Let us make a remark about the relationship of the curl with the condition (8.5) for a plane vector field to be closed. If \((f_1,f_2)\) is a plane vector field we can always define a vector field \(\vect f(x_1,x_2,x_3):=(f_1(x_1,x_2),f_2(x_1,x_2),0)\) in \(\mathbb R^3\text{.}\) (The vectors \(\vect f(\vect x)\) do not depend on the third variable.) By definition of the curl we get

\begin{equation*} \curl\vect f(\vect x)= \begin{bmatrix} 0 \\ 0\\ \dfrac{\partial}{\partial x_1}f_2(\vect x) -\dfrac{\partial}{\partial x_2}f_1(\vect x) \end{bmatrix}\text{.} \end{equation*}

Hence \(\curl \vect f(\vect x)=0\) if and only if (8.5) holds.
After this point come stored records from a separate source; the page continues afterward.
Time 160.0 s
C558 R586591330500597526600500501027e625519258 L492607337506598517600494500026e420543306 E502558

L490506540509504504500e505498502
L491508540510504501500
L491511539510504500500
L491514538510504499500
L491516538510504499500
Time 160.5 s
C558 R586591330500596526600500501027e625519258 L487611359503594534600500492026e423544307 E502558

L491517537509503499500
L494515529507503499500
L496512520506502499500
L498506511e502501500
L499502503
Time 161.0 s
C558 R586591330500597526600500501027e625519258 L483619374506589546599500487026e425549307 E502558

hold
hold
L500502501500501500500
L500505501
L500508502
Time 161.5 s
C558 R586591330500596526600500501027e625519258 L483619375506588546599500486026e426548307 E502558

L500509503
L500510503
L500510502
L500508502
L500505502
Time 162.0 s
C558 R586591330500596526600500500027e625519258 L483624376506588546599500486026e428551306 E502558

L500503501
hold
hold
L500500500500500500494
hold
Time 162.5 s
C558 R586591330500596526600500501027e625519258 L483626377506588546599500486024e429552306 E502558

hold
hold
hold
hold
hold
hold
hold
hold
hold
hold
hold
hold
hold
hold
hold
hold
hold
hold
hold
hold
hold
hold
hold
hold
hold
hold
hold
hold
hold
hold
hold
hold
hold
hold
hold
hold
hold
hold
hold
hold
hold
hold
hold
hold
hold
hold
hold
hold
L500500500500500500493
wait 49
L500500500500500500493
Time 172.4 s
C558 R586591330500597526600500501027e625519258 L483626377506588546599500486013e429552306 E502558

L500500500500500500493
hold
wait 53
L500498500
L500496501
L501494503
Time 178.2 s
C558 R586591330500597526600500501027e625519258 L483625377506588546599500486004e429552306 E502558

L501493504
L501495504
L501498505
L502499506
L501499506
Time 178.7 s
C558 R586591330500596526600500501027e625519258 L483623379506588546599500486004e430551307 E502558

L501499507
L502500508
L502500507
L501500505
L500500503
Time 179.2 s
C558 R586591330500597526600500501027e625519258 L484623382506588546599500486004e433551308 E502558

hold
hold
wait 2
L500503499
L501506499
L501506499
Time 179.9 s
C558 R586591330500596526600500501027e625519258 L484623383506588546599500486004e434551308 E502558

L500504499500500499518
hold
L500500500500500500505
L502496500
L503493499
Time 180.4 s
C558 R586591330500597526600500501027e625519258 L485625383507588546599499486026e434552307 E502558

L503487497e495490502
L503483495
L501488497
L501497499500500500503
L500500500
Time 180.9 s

Hence,

\begin{equation*} \frac{\partial}{\partial x_1}f_2(\vect x) -\frac{\partial}{\partial x_2}f_1(\vect x) \end{equation*}

is often called the curl of a plane vector field. Using the Theorem of Stokes we will give a physical interpretation of the curl. For details see Observation 11.8 below.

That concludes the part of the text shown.